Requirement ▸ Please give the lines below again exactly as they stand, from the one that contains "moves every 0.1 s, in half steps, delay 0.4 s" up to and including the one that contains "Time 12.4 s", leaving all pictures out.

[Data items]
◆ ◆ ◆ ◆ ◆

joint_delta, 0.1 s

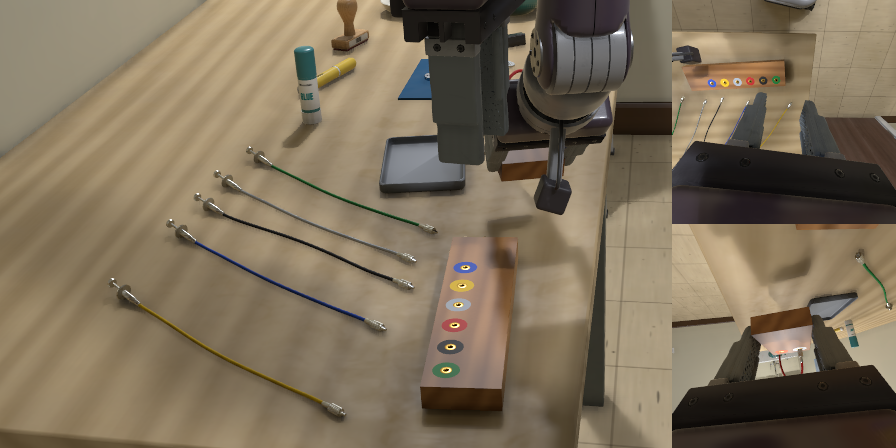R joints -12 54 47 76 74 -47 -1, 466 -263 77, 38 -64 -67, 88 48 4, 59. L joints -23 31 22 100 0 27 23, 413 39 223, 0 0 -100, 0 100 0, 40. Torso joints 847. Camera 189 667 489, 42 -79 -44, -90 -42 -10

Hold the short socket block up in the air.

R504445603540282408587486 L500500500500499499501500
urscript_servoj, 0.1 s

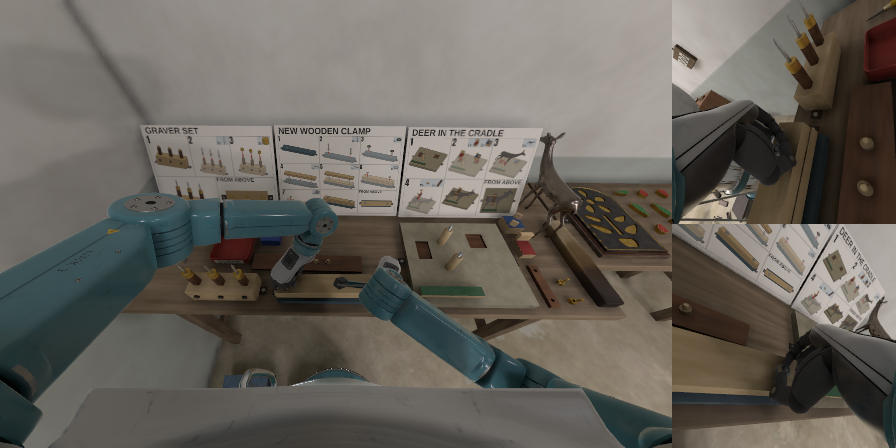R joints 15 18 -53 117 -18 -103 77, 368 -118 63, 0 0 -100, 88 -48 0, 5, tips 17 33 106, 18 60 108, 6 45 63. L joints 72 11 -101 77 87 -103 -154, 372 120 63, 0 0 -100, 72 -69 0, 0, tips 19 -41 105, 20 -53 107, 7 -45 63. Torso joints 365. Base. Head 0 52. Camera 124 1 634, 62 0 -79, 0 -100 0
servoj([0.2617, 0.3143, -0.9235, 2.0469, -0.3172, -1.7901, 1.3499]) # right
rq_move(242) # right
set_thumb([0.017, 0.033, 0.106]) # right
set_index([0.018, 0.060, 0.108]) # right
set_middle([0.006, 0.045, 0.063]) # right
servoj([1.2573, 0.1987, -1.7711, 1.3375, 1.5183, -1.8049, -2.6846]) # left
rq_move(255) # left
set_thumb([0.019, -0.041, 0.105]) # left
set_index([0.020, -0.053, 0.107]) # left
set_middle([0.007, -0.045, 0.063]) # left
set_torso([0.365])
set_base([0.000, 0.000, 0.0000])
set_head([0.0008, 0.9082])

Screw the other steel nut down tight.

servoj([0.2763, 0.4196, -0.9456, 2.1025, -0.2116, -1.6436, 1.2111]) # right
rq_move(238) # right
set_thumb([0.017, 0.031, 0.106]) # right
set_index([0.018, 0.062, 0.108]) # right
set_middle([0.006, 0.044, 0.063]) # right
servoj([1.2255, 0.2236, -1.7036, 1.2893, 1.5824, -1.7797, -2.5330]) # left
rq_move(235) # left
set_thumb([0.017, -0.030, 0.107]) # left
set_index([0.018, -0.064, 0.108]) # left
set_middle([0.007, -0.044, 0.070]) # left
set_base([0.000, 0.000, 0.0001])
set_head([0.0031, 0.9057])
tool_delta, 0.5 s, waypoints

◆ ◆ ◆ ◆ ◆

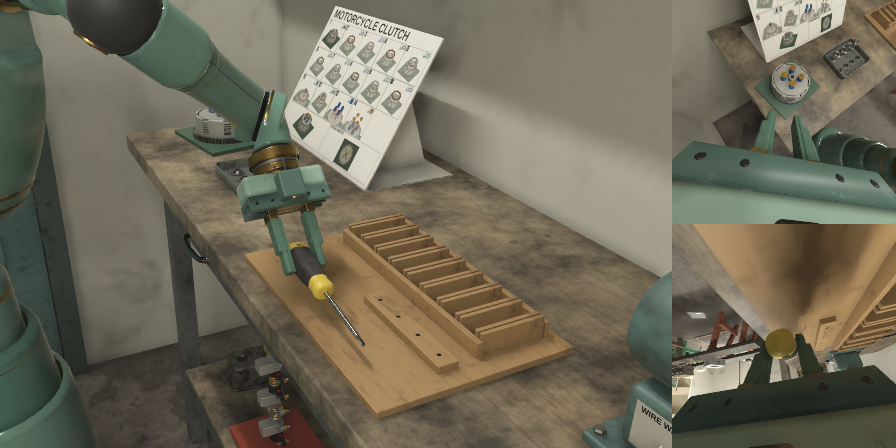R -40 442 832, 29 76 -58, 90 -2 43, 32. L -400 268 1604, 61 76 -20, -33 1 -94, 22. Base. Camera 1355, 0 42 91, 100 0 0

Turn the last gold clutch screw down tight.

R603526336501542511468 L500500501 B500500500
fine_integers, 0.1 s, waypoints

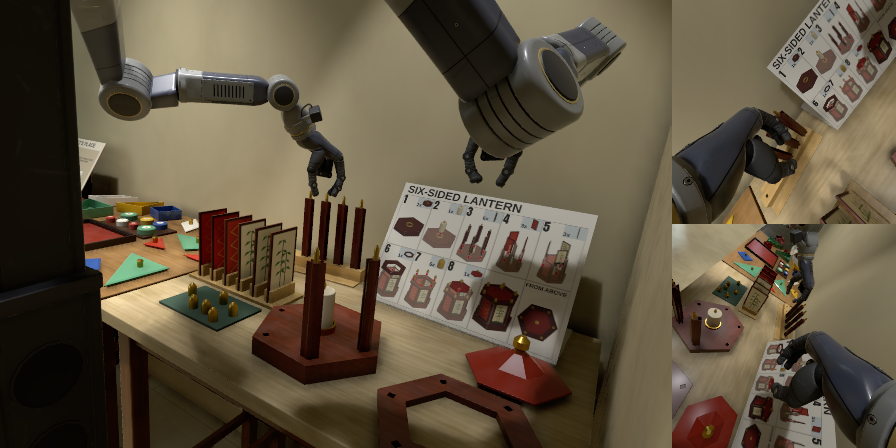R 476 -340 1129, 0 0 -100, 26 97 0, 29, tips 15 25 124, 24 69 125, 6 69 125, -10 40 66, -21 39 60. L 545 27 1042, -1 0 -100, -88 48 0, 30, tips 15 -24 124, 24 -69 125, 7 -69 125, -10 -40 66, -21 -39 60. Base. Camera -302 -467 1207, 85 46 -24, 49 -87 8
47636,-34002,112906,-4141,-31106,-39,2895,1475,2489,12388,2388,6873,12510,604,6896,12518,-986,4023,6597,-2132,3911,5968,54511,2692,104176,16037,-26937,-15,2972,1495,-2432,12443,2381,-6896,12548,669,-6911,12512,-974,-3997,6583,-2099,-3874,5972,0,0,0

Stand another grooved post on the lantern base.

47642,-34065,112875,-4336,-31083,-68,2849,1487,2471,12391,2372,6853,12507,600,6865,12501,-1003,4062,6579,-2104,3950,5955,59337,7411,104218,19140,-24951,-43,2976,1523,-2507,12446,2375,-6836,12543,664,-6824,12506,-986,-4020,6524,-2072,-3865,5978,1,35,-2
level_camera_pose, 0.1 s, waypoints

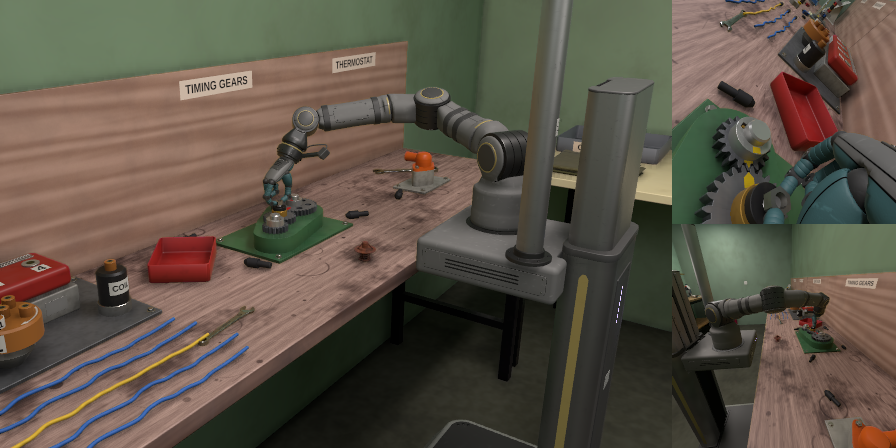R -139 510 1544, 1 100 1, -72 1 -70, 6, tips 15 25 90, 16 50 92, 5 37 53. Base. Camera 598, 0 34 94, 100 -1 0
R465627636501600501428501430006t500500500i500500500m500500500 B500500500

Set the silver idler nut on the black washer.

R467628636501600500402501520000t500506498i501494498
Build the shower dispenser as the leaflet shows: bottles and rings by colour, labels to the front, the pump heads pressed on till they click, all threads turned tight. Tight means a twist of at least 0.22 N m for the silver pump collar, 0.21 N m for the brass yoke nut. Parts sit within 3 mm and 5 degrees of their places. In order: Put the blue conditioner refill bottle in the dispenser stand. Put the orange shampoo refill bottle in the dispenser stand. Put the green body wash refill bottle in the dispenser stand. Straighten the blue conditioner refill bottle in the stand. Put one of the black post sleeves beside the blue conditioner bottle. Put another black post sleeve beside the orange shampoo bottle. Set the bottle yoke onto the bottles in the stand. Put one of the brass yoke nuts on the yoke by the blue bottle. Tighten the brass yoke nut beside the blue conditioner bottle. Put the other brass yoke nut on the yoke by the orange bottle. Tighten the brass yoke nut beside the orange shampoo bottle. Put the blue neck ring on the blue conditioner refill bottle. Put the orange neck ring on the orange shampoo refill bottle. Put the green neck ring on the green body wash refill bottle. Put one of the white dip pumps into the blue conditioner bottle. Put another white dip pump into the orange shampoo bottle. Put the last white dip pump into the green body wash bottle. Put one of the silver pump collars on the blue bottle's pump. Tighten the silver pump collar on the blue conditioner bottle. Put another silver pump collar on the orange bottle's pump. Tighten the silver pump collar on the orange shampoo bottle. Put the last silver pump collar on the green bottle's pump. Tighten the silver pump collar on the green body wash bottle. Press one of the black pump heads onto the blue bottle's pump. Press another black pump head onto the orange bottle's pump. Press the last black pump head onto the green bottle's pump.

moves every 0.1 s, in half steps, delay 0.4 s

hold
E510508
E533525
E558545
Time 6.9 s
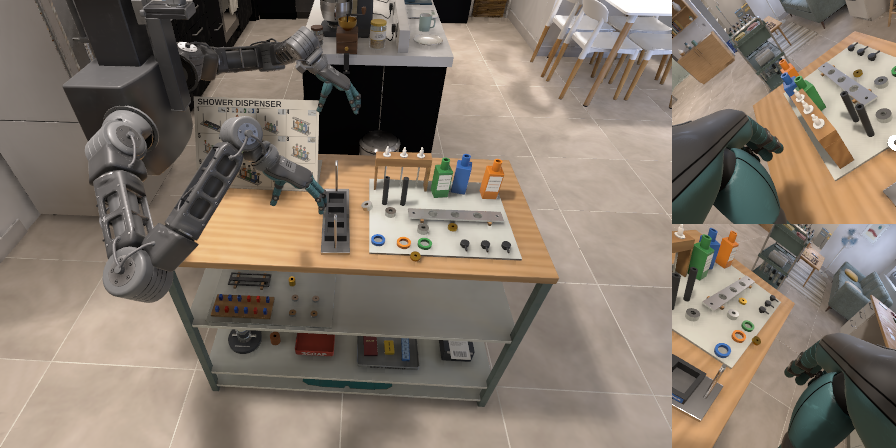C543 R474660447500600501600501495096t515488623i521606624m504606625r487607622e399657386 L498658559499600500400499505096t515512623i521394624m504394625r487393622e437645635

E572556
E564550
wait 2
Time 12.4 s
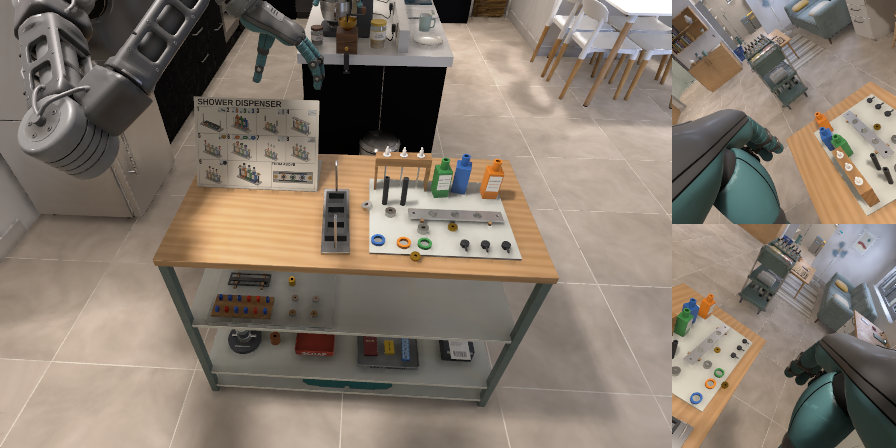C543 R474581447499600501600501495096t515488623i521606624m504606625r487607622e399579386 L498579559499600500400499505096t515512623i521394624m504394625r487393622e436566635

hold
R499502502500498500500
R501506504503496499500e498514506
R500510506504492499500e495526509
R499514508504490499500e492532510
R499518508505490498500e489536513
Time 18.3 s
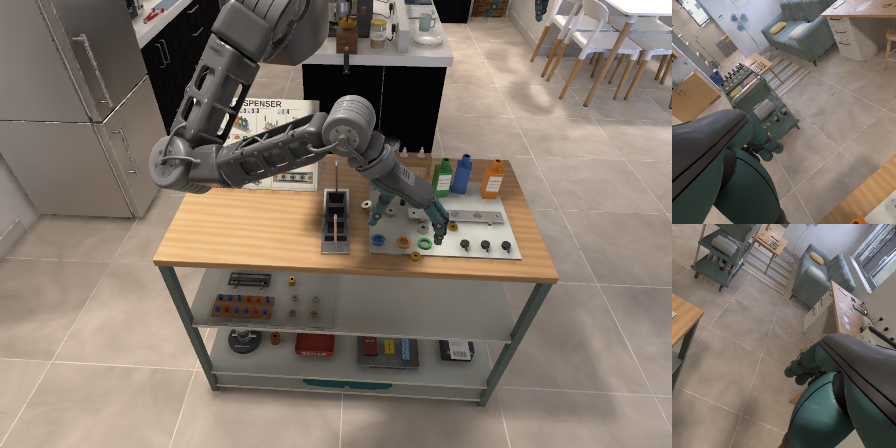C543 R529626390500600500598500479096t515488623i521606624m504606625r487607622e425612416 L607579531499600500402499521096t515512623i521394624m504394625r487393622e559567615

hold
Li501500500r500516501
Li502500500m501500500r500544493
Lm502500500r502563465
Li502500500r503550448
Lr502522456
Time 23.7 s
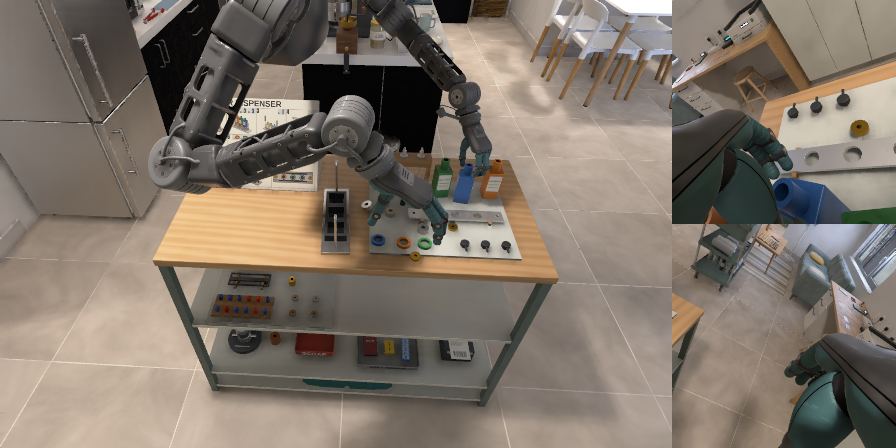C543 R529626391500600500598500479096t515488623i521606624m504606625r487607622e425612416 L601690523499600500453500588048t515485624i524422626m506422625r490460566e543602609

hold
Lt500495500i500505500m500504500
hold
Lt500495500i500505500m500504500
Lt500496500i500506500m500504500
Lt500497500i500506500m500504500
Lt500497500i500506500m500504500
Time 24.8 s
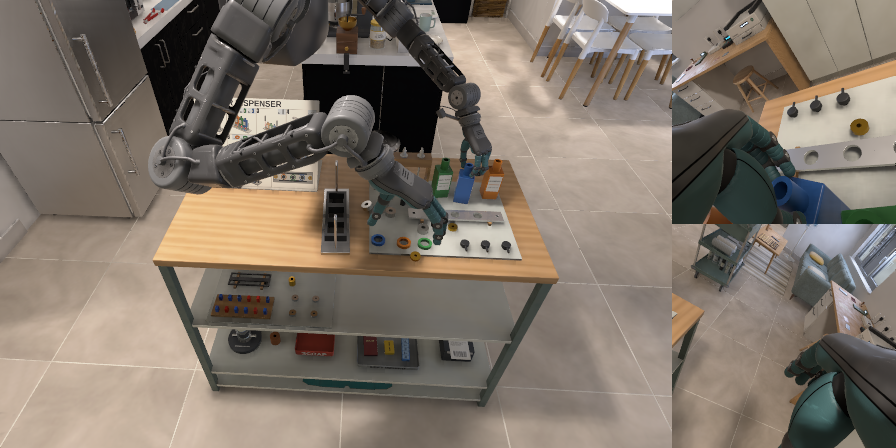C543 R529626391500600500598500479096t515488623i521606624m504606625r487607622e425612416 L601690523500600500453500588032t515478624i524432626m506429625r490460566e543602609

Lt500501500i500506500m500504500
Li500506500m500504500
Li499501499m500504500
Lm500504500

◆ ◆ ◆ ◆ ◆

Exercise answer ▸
moves every 0.1 s, in half steps, delay 0.4 s

hold
E510508
E533525
E558545
Time 6.9 s
C543 R474660447500600501600501495096t515488623i521606624m504606625r487607622e399657386 L498658559499600500400499505096t515512623i521394624m504394625r487393622e437645635

E572556
E564550
wait 2
Time 12.4 s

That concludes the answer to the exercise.